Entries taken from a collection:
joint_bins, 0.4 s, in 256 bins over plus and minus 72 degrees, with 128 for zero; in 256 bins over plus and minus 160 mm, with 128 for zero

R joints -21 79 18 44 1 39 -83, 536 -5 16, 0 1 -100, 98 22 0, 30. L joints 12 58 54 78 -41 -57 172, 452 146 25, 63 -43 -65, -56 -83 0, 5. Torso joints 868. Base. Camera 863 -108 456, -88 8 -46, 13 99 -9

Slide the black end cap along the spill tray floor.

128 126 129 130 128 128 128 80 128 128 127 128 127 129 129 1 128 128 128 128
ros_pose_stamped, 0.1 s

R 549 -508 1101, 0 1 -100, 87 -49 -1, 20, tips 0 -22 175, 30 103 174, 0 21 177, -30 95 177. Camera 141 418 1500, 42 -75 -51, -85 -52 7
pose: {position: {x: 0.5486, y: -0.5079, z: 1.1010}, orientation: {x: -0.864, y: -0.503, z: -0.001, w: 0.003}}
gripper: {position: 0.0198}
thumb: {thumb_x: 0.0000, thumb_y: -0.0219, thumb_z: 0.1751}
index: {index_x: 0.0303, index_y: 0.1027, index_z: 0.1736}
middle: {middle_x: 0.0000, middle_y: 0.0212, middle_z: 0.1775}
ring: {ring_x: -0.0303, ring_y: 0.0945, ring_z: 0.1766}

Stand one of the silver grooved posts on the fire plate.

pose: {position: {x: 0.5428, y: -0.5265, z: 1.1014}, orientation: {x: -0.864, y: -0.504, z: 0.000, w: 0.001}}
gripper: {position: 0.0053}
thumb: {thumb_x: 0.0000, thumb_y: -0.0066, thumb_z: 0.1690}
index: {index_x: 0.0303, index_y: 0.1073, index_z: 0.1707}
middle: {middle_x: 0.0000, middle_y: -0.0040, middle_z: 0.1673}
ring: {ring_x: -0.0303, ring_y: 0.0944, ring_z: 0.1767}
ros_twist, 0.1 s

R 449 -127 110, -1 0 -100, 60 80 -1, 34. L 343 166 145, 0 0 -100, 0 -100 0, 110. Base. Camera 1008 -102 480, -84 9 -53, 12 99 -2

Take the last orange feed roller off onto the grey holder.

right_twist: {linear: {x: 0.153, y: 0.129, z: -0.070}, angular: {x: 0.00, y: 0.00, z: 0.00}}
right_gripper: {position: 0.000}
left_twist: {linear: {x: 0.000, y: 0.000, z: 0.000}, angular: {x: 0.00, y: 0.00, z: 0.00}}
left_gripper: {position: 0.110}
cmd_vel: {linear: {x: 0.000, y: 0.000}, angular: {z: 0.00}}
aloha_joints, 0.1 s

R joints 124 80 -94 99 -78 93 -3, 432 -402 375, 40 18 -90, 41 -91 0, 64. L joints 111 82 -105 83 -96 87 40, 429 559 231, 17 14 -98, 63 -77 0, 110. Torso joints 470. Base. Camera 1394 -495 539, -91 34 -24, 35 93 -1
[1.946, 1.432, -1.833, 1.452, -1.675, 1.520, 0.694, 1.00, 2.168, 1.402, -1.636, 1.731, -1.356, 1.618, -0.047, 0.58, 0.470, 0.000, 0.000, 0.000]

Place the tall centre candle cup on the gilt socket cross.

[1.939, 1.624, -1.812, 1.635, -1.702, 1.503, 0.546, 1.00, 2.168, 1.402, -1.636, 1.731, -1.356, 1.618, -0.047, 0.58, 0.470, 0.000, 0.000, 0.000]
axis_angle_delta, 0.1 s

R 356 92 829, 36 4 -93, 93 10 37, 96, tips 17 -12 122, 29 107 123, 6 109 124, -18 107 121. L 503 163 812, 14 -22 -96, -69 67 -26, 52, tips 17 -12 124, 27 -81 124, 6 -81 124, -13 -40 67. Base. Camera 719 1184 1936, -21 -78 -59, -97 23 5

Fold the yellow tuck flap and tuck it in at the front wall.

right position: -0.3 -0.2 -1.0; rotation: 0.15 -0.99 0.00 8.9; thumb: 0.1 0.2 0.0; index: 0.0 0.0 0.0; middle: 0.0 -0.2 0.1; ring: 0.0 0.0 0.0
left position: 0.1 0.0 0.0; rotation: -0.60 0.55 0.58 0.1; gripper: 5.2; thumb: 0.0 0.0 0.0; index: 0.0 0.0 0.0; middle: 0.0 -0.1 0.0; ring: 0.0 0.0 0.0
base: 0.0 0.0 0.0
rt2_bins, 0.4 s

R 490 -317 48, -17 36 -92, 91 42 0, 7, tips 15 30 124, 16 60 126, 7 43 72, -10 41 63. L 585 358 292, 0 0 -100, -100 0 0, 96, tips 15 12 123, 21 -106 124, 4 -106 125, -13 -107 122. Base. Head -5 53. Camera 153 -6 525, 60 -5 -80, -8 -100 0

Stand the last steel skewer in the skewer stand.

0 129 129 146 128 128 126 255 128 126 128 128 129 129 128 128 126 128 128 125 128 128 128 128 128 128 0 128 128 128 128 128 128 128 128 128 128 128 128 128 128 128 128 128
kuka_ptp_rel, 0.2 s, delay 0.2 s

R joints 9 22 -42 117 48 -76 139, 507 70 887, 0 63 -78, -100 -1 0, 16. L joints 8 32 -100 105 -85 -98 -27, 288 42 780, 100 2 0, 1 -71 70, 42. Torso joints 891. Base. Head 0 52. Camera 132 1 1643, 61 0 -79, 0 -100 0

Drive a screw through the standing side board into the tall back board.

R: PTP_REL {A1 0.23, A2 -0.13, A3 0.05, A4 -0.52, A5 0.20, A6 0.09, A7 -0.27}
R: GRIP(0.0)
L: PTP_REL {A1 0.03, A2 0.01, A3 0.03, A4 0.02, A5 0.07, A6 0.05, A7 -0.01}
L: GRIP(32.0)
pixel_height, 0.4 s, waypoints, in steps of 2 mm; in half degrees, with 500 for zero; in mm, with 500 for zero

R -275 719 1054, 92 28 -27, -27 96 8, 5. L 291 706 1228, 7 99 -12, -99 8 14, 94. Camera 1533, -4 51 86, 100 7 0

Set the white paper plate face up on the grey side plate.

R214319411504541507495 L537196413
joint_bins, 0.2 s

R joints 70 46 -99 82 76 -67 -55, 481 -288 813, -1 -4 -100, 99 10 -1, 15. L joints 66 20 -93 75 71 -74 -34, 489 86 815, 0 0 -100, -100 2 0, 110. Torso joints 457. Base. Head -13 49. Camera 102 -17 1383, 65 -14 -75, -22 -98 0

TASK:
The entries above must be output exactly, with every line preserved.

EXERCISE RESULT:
joint_bins, 0.4 s, in 256 bins over plus and minus 72 degrees, with 128 for zero; in 256 bins over plus and minus 160 mm, with 128 for zero

R joints -21 79 18 44 1 39 -83, 536 -5 16, 0 1 -100, 98 22 0, 30. L joints 12 58 54 78 -41 -57 172, 452 146 25, 63 -43 -65, -56 -83 0, 5. Torso joints 868. Base. Camera 863 -108 456, -88 8 -46, 13 99 -9

Slide the black end cap along the spill tray floor.

128 126 129 130 128 128 128 80 128 128 127 128 127 129 129 1 128 128 128 128
ros_pose_stamped, 0.1 s

R 549 -508 1101, 0 1 -100, 87 -49 -1, 20, tips 0 -22 175, 30 103 174, 0 21 177, -30 95 177. Camera 141 418 1500, 42 -75 -51, -85 -52 7
pose: {position: {x: 0.5486, y: -0.5079, z: 1.1010}, orientation: {x: -0.864, y: -0.503, z: -0.001, w: 0.003}}
gripper: {position: 0.0198}
thumb: {thumb_x: 0.0000, thumb_y: -0.0219, thumb_z: 0.1751}
index: {index_x: 0.0303, index_y: 0.1027, index_z: 0.1736}
middle: {middle_x: 0.0000, middle_y: 0.0212, middle_z: 0.1775}
ring: {ring_x: -0.0303, ring_y: 0.0945, ring_z: 0.1766}

Stand one of the silver grooved posts on the fire plate.

pose: {position: {x: 0.5428, y: -0.5265, z: 1.1014}, orientation: {x: -0.864, y: -0.504, z: 0.000, w: 0.001}}
gripper: {position: 0.0053}
thumb: {thumb_x: 0.0000, thumb_y: -0.0066, thumb_z: 0.1690}
index: {index_x: 0.0303, index_y: 0.1073, index_z: 0.1707}
middle: {middle_x: 0.0000, middle_y: -0.0040, middle_z: 0.1673}
ring: {ring_x: -0.0303, ring_y: 0.0944, ring_z: 0.1767}
ros_twist, 0.1 s

R 449 -127 110, -1 0 -100, 60 80 -1, 34. L 343 166 145, 0 0 -100, 0 -100 0, 110. Base. Camera 1008 -102 480, -84 9 -53, 12 99 -2

Take the last orange feed roller off onto the grey holder.

right_twist: {linear: {x: 0.153, y: 0.129, z: -0.070}, angular: {x: 0.00, y: 0.00, z: 0.00}}
right_gripper: {position: 0.000}
left_twist: {linear: {x: 0.000, y: 0.000, z: 0.000}, angular: {x: 0.00, y: 0.00, z: 0.00}}
left_gripper: {position: 0.110}
cmd_vel: {linear: {x: 0.000, y: 0.000}, angular: {z: 0.00}}
aloha_joints, 0.1 s

R joints 124 80 -94 99 -78 93 -3, 432 -402 375, 40 18 -90, 41 -91 0, 64. L joints 111 82 -105 83 -96 87 40, 429 559 231, 17 14 -98, 63 -77 0, 110. Torso joints 470. Base. Camera 1394 -495 539, -91 34 -24, 35 93 -1
[1.946, 1.432, -1.833, 1.452, -1.675, 1.520, 0.694, 1.00, 2.168, 1.402, -1.636, 1.731, -1.356, 1.618, -0.047, 0.58, 0.470, 0.000, 0.000, 0.000]

Place the tall centre candle cup on the gilt socket cross.

[1.939, 1.624, -1.812, 1.635, -1.702, 1.503, 0.546, 1.00, 2.168, 1.402, -1.636, 1.731, -1.356, 1.618, -0.047, 0.58, 0.470, 0.000, 0.000, 0.000]
axis_angle_delta, 0.1 s

R 356 92 829, 36 4 -93, 93 10 37, 96, tips 17 -12 122, 29 107 123, 6 109 124, -18 107 121. L 503 163 812, 14 -22 -96, -69 67 -26, 52, tips 17 -12 124, 27 -81 124, 6 -81 124, -13 -40 67. Base. Camera 719 1184 1936, -21 -78 -59, -97 23 5

Fold the yellow tuck flap and tuck it in at the front wall.

right position: -0.3 -0.2 -1.0; rotation: 0.15 -0.99 0.00 8.9; thumb: 0.1 0.2 0.0; index: 0.0 0.0 0.0; middle: 0.0 -0.2 0.1; ring: 0.0 0.0 0.0
left position: 0.1 0.0 0.0; rotation: -0.60 0.55 0.58 0.1; gripper: 5.2; thumb: 0.0 0.0 0.0; index: 0.0 0.0 0.0; middle: 0.0 -0.1 0.0; ring: 0.0 0.0 0.0
base: 0.0 0.0 0.0
rt2_bins, 0.4 s

R 490 -317 48, -17 36 -92, 91 42 0, 7, tips 15 30 124, 16 60 126, 7 43 72, -10 41 63. L 585 358 292, 0 0 -100, -100 0 0, 96, tips 15 12 123, 21 -106 124, 4 -106 125, -13 -107 122. Base. Head -5 53. Camera 153 -6 525, 60 -5 -80, -8 -100 0

Stand the last steel skewer in the skewer stand.

0 129 129 146 128 128 126 255 128 126 128 128 129 129 128 128 126 128 128 125 128 128 128 128 128 128 0 128 128 128 128 128 128 128 128 128 128 128 128 128 128 128 128 128
kuka_ptp_rel, 0.2 s, delay 0.2 s

R joints 9 22 -42 117 48 -76 139, 507 70 887, 0 63 -78, -100 -1 0, 16. L joints 8 32 -100 105 -85 -98 -27, 288 42 780, 100 2 0, 1 -71 70, 42. Torso joints 891. Base. Head 0 52. Camera 132 1 1643, 61 0 -79, 0 -100 0

Drive a screw through the standing side board into the tall back board.

R: PTP_REL {A1 0.23, A2 -0.13, A3 0.05, A4 -0.52, A5 0.20, A6 0.09, A7 -0.27}
R: GRIP(0.0)
L: PTP_REL {A1 0.03, A2 0.01, A3 0.03, A4 0.02, A5 0.07, A6 0.05, A7 -0.01}
L: GRIP(32.0)
pixel_height, 0.4 s, waypoints, in steps of 2 mm; in half degrees, with 500 for zero; in mm, with 500 for zero

R -275 719 1054, 92 28 -27, -27 96 8, 5. L 291 706 1228, 7 99 -12, -99 8 14, 94. Camera 1533, -4 51 86, 100 7 0

Set the white paper plate face up on the grey side plate.

R214319411504541507495 L537196413
joint_bins, 0.2 s

R joints 70 46 -99 82 76 -67 -55, 481 -288 813, -1 -4 -100, 99 10 -1, 15. L joints 66 20 -93 75 71 -74 -34, 489 86 815, 0 0 -100, -100 2 0, 110. Torso joints 457. Base. Head -13 49. Camera 102 -17 1383, 65 -14 -75, -22 -98 0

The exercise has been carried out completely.